The downside of his performance is that he’s been pitching in the league since 2007 when he was 18 years old, averaging about 188 innings over that time. Given his performance level, those innings may have been less stressful than your average pitcher’s but the total is alarming nonetheless. Japan’s Summer Koshien has gotten some international notoriety, particularly where pitchers are concerned, and something that Tanaka has also participated in, breaking a record by throwing 742 pitches over the 6 game span.

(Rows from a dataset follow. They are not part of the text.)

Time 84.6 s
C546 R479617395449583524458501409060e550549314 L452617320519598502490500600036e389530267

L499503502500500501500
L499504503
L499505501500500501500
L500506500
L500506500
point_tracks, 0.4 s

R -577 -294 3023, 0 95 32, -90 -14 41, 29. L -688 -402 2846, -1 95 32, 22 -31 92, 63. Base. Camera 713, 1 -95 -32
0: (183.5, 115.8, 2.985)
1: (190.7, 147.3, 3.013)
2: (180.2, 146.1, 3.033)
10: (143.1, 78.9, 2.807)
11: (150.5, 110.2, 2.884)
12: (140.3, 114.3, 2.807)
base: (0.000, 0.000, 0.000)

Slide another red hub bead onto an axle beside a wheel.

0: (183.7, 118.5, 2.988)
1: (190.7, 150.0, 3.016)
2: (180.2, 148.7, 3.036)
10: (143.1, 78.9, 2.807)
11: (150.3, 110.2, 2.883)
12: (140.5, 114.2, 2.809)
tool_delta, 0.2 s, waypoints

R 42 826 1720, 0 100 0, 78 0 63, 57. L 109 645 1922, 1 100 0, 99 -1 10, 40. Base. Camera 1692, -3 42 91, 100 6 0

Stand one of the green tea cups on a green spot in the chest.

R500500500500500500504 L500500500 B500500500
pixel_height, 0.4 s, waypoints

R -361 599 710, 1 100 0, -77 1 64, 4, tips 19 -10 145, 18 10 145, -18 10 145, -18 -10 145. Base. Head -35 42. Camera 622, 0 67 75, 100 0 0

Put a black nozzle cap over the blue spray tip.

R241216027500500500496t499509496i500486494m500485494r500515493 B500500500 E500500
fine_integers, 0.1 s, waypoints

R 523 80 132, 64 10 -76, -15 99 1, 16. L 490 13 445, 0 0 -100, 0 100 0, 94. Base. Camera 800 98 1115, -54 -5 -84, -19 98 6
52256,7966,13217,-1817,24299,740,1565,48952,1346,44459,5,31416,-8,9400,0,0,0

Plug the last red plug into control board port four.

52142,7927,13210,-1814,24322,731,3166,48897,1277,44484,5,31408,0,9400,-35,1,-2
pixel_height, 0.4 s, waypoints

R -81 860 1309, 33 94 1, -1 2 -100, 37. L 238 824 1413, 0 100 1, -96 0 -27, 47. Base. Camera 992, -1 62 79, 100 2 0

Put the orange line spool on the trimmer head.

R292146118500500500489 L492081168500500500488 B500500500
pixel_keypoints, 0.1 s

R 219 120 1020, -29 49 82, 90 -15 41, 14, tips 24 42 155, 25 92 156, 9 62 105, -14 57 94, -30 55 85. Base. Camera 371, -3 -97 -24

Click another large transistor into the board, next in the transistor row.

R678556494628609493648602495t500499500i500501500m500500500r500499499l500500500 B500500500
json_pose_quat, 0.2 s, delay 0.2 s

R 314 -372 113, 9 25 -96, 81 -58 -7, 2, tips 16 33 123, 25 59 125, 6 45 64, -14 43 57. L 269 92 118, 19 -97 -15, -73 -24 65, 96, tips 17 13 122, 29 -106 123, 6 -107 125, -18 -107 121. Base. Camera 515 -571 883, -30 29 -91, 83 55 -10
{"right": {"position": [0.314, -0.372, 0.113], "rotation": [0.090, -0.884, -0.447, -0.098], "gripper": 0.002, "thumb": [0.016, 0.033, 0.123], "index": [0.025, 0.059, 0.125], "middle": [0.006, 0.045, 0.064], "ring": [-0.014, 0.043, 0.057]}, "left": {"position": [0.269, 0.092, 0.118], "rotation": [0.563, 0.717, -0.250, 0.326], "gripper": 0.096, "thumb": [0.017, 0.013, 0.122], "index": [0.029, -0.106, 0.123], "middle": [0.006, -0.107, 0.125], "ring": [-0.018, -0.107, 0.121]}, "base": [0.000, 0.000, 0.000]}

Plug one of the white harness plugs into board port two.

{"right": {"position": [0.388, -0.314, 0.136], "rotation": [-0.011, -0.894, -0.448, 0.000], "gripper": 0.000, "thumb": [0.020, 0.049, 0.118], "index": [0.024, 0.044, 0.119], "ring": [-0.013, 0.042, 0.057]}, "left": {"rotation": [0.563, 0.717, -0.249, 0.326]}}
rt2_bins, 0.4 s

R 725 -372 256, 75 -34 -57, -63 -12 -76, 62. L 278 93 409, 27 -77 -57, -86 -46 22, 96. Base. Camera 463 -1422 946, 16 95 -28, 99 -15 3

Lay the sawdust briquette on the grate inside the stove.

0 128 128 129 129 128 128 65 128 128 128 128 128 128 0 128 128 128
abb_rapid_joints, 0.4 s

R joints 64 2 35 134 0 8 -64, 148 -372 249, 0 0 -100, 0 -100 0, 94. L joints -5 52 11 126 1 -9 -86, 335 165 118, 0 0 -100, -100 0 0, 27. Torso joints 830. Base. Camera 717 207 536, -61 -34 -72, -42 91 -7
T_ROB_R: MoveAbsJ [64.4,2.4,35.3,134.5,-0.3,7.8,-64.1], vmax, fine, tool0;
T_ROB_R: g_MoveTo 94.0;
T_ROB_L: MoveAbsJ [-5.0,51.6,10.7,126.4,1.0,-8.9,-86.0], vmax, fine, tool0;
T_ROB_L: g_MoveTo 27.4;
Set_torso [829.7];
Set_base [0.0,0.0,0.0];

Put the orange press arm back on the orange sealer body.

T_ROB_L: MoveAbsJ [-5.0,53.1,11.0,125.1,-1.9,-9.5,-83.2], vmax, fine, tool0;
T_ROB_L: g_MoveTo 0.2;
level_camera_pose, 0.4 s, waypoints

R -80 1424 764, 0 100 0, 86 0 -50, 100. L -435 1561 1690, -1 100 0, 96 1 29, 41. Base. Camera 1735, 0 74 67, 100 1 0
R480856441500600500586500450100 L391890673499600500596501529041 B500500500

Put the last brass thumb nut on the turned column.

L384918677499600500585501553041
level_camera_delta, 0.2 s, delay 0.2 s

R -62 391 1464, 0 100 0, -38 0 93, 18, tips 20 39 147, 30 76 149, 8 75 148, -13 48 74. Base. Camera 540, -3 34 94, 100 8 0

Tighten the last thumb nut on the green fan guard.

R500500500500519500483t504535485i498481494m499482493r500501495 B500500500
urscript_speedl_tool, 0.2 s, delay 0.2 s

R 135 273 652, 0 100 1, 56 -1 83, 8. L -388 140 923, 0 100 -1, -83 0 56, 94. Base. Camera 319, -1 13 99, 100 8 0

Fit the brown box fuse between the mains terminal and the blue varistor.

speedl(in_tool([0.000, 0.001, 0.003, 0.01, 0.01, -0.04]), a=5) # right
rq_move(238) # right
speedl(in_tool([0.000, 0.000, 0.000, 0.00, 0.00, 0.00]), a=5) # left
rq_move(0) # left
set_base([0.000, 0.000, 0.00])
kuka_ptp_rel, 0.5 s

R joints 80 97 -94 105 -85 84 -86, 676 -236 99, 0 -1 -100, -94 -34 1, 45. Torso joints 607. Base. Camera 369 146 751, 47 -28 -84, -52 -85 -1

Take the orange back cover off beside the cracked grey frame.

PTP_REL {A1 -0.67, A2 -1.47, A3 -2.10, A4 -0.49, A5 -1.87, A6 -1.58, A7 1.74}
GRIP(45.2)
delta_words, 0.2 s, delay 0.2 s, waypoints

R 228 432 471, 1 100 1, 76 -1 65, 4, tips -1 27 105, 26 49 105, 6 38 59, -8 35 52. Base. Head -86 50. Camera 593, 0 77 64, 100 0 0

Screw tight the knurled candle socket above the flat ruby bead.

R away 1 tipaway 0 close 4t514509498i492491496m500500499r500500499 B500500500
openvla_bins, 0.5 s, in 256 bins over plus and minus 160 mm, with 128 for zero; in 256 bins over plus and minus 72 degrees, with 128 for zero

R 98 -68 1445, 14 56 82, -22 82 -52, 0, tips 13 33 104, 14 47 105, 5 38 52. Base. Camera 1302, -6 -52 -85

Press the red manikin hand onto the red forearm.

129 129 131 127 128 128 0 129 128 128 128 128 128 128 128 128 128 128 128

From a money standpoint, the totals thrown around for both the posting fee and the eventual salary for Tanaka have fluctuated, and more recent reports have leaned towards the heavier funds going towards salary rather than “off the books” posting fee. As it stands, the posting fee is a flat $20M for a team wishing to negotiate a contract with the right-hander. Contract amounts are guesses, but it’s a certainty that Tanaka will receive something of the long-term variety. This all plays in the favor of the White Sox by leveling out the playing field a bit where the posting fee is concerned and being a team building for the future, willing to commit to talent for an extended amount of time. Still, is Rick Hahn willing to not only throw around a whole lot more money to acquire a single player, but throw it at an MLB-unproven pitcher with question marks about durability? Jose Abreu is a lottery ticket in a way, and so is Tanaka. Are two lottery tickets better than one? You can only win the lotto once at a time, both players could be successful, and it would be nice to have a potential top-flight guy pitching the day after Chris Sale every turn in the rotation wouldn’t it?